Я не помню, как оказываюсь под куполом одеяла, а передо мной простираются конспекты. И Чимин возвышается надо мной с горячей кастрюлей и невозмутимым вопросом:
— Голоден?
Я дрожу от страха. Холодные мурашки с поясницы впитываются в загривок. Я не помимаю, почему так его сторонюсь и страшусь. Страшусь его честности и противоположного мне бесстрашия. Не успеваю ответить, только поднять отчего-то виноватые глаза:
— Доставай тарелку, — говорит. От интонации мне холоднее, чем когда я разгоряченный несся по улице.
Я ведь не заслуживаю. Так почему тогда?
— Чонгук, быстрее, все остынет, — теплее на градус. Но легче не становится. Мне не хватает воздуха, чтобы реверберация донесла мои чувства Чимину. Хосоку. Вообще всем.
Мне жаль, что… Мне просто жаль. Много по каким причинам. Одеяло слишком мягкое, чтобы отрезвить меня болью, из-за того что я слишком сильно сжимаю его в ладонях. Их только судорогой сводит.
— Спасибо.
Я послушно поднимаюсь и выполняю приказ. Чимин смотрит на меня с жалостью — снова — и сардонически усмехается, закатывая глаза. Машет руками, мол, иди сюда и прекращай бессмысленно толочь воздух.

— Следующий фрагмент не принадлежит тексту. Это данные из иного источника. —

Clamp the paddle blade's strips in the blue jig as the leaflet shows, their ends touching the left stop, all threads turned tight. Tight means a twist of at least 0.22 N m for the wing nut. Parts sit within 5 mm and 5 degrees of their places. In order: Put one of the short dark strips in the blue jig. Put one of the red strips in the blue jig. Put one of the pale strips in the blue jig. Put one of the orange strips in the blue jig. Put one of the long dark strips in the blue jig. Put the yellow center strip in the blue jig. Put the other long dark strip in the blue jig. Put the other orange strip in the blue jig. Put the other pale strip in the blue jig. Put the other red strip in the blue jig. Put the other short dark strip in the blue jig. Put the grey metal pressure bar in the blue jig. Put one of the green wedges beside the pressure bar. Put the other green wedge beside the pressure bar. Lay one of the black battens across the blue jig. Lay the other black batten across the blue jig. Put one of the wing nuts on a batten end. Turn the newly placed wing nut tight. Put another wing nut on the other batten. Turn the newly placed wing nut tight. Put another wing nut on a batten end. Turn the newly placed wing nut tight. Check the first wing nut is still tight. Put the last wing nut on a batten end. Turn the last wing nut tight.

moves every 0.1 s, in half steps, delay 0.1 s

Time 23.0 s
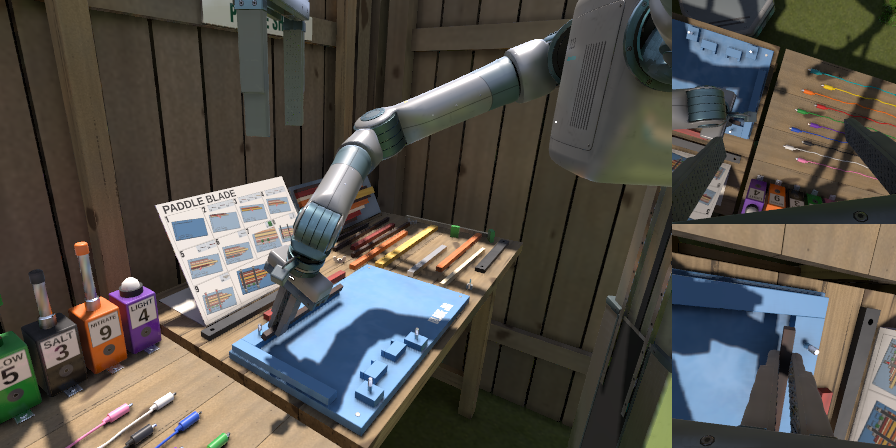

Темная челка красиво падает на его переносицу. Он глухо произносит, всучивая мне тарелку:
— Будь к себе добрее, Чонгук.
И делает вид, что ничего не говорил, заваливаясь на кровать с подносом, который ставит около ноутбука с раскрытым пдф-файлом партитуры. И перестает видеть вообще что-либо кроме экрана.
Кусок не лезет в горло, и я сквозь выступающие слезы проглатываю дерущую глотку, как и ветер на улице, еду Чимина, к которой он едва притронулся сам. Точнее будет сказать, что положил мне куда больше чем себе.
Все начинает плыть. Вкусно.
Я не понимаю, что Чимин имел в виду, и это непонимание убивает меня.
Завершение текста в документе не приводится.